In Praise of Copying
- Author: Marcus Boon
- Genre: Non-fiction
- Publisher: Harvard University Press
- Publication date: 2010

= In Praise of Copying =

2010 book by Marcus Boon

In Praise of Copying is a nonfiction book by Canadian author Marcus Boon.

==History==
The book was published in 2010 by Harvard University Press and is licensed under the Creative Commons license by-nc-sa (Attribution–Noncommercial–ShareAlike).

==Synopsis==
Boon has dealt with the issue of copies, imitations and the concept of the original. Starting from the observation that copying is a universally popular, but often criminal practice, he developed a point of view which holds that the distinction between copy and original is for practical purposes only. Boon argues in the book that for everything in the universe there already is a copy, as much as everything is original. Therefore, it is impossible under ethics to ban the copy, since it is impossible not to copy. The distinction between originality and copy creates an artificial boundary which in truth does not exist. Copies are the principle on which the universe rests, even at the molecular level all the things are made by copying. Learning itself cannot occur without copying from others.

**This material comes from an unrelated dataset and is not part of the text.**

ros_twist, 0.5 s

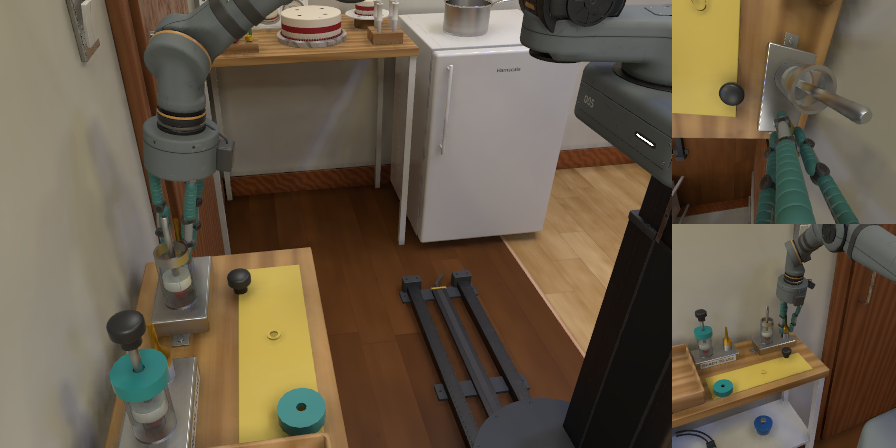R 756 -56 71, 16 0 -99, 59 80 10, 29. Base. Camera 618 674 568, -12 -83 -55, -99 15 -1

The distinction between (legitimate) original and (illegitimate) copy developed in Western Europe. It goes back to philosophical concepts that Plato and Aristotle created. In particular, Boon sees at work the nominalism of Plato, who introduced the idea of an unchanging and unattainable original in Western philosophy. The distinction between original and copy is in its modern incarnation represented by copyright but is actually a consequence of industrial capitalism. This distinction is threatening to undermine the culture of the world and thus to marginalize other systems of reproduction. Boon uses examples from non-European cultures and especially from Buddhism to question the existence of the original in itself.

==Reception==

The book has been reviewed by the New Yorker,
New Republic,
The Wire magazine, the American E-Journal, Pop Matters, Rorotoko, and the University of Chicago Library News.